I'm writing a mobile trading app called "Pilot". The data requirements are different from standard clients because you need ongoing reads. The correct approach is data differencing.
Formally, a data differencing algorithm takes as input source data and target data, and produces difference data such that given the source data and the difference data, one can reconstruct the target data ...
For example, compressing quotes.
client: SUBSCRIBE /quotes/USD-CAD
server: {"bid":"1.338010","offer":"1.338020"}
server: {"bid":"1.338000"}
server: {"bid":"1.337990"}
server: {"bid":"1.337900","offer":"1.337960"}
client: UNSUBSCRIBE
When there are no changes within the time frame, "offer"
is excluded.
The server compresses outbound messages by comparing the current message with the previous message, calculating the difference, saving the current message, and sending the difference.
stream -> slidingWindow(2) -> map(diff)
It can be cumbersome to calculate the delta in type-safe languages. I chose to write differencing logic once per entity instead of spending time working through a general purpose transform.
// differencing
delta = new()
if b.Bid != a.Bid {
delta.Bid = b.Bid
}
if b.Offer != a.Offer {
delta.Offer = b.Offer
}
return delta
Avoid sending empty deltas.
// subscription
WaitThrottleTimer()
message = backend.GetMessage()
delta = compression.Diff(lastMessage, message)
lastMessage = message
if !delta.IsEmpty() {
client.SendMessage(detla)
}
It's good practice to send a complete message every now and then to reset the compression, in case the client drops some frames and misses an infrequent update. The exact frequency depends on the app and throttle rate.
The client decompresses the message by patching the last message with the current message. I usually implement patching using an Rx.Observable
and scan()
.
stream -> scan(patch)
Luckily patching is easier than differencing. Overwrite the existing message fields with patch fields. It's better to rebuild the complete domain object before firing events.
Differencing and arrays don't mix. Firebase wrote "Arrays Are Evil" back in 2014. You can use a more advanced patch object like JSON Patch but the point is to save bytes.

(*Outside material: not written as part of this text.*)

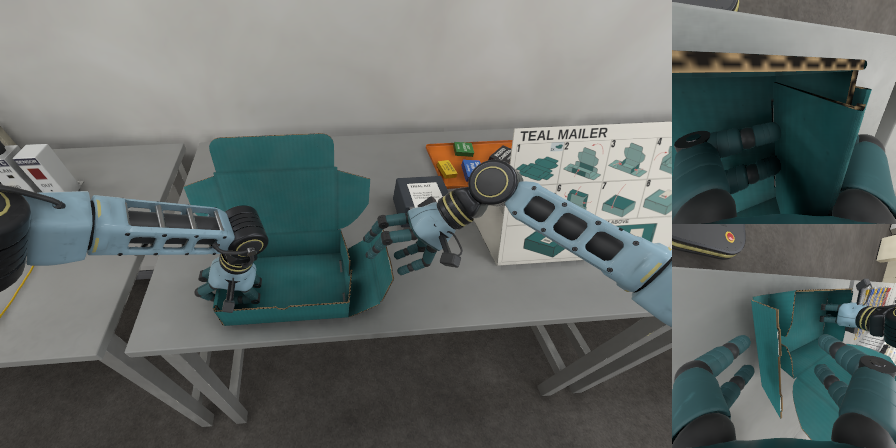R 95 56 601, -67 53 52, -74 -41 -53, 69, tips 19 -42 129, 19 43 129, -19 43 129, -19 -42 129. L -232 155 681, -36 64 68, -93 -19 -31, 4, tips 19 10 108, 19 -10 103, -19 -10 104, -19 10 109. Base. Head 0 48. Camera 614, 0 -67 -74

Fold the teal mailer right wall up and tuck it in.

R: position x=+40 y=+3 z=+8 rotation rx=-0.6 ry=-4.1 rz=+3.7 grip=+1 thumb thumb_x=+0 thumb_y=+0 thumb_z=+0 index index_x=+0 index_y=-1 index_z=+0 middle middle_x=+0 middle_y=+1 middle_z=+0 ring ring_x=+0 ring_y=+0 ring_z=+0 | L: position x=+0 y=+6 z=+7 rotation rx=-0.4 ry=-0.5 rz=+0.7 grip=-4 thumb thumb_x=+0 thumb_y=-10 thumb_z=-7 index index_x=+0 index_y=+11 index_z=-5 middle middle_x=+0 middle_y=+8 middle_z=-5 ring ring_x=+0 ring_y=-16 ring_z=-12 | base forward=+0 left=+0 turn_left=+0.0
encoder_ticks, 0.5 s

Instead, use lookups by primary key.
client: SUBSCRIBE /orders
server: {"a8s987dfx23":{"id":"a8s987dfx23","size":"500000","status":"pending"}}
server: {"a8s987dfx23":{"status":"accepted"}}
server: {"a8s987dfx23":{"status":"filled"}}
If you use TypeScript, define a lookup interface to convey intent.
type Lookup<T> = Record<string, T>;
The big wins of differencing is when data entities have some fields that change frequently and other fields that change infrequently. Let's expand our quote object to include yesterday's close price.
server: {"bid":"1.338010","offer":"1.338020","close":"1.337820"}
server: {"bid":"1.338000"}
server: {"bid":"1.337990"}
server: {"bid":"1.337900","offer":"1.337960"}
The stream after the first event is identical while providing the client more information.